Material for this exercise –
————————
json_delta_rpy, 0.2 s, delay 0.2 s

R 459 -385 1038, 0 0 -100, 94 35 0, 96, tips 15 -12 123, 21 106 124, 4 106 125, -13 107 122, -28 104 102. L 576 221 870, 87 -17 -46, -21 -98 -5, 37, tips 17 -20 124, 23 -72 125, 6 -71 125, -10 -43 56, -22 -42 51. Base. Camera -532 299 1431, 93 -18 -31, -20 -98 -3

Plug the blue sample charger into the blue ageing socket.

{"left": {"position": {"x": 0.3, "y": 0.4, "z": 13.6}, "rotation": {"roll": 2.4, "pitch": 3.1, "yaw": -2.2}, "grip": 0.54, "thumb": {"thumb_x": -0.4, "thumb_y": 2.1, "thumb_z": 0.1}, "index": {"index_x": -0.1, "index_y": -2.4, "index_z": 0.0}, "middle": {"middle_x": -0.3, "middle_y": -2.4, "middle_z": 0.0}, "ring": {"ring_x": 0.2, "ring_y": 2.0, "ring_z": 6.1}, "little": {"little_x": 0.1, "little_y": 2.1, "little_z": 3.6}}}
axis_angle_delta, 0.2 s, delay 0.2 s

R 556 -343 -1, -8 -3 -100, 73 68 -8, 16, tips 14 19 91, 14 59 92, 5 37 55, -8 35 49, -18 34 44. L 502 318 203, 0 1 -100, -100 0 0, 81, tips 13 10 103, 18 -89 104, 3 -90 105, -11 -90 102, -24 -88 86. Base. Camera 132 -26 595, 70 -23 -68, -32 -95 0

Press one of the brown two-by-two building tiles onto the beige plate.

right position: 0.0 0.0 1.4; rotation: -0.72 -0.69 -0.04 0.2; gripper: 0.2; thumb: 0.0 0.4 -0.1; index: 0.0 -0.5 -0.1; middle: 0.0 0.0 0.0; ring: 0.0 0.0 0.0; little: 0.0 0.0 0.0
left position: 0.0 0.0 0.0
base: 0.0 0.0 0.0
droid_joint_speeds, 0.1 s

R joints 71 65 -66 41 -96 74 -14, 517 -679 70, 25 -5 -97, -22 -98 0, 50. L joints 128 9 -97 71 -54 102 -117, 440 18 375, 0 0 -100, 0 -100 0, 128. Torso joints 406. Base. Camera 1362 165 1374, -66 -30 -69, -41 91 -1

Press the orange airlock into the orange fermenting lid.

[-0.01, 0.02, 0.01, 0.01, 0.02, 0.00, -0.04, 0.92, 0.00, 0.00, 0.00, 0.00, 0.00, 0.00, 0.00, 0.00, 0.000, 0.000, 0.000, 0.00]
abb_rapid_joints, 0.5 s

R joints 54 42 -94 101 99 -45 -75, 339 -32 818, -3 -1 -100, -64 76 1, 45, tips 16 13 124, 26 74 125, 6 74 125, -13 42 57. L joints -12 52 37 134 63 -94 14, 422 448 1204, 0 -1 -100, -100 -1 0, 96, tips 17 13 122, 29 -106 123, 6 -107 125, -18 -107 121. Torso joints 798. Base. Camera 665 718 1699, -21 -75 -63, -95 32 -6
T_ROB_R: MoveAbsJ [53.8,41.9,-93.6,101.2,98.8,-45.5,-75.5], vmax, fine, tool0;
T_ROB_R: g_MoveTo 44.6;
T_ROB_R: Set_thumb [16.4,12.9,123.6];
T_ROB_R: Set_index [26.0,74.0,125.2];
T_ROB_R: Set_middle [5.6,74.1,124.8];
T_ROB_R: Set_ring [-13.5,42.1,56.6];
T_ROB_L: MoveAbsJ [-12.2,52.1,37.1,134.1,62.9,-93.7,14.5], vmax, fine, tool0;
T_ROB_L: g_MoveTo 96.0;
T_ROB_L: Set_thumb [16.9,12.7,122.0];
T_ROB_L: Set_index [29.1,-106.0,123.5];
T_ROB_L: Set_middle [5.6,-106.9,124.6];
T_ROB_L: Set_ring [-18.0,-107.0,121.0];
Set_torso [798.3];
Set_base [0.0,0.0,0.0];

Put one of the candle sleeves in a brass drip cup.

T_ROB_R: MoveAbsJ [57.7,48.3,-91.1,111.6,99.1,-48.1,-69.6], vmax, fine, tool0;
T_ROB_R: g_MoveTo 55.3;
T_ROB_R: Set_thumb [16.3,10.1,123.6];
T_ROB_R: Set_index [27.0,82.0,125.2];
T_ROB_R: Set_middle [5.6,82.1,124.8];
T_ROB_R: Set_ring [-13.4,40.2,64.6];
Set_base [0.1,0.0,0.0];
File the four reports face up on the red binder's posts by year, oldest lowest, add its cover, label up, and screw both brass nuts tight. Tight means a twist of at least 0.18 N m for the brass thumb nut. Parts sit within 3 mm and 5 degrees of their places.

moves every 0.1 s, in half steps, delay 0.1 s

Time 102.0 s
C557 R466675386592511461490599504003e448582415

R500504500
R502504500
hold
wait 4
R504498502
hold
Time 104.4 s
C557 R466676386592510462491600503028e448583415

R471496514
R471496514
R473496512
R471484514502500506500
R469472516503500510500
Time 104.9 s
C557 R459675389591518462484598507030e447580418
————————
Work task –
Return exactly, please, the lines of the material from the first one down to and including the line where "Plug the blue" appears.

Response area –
json_delta_rpy, 0.2 s, delay 0.2 s

R 459 -385 1038, 0 0 -100, 94 35 0, 96, tips 15 -12 123, 21 106 124, 4 106 125, -13 107 122, -28 104 102. L 576 221 870, 87 -17 -46, -21 -98 -5, 37, tips 17 -20 124, 23 -72 125, 6 -71 125, -10 -43 56, -22 -42 51. Base. Camera -532 299 1431, 93 -18 -31, -20 -98 -3

Plug the blue sample charger into the blue ageing socket.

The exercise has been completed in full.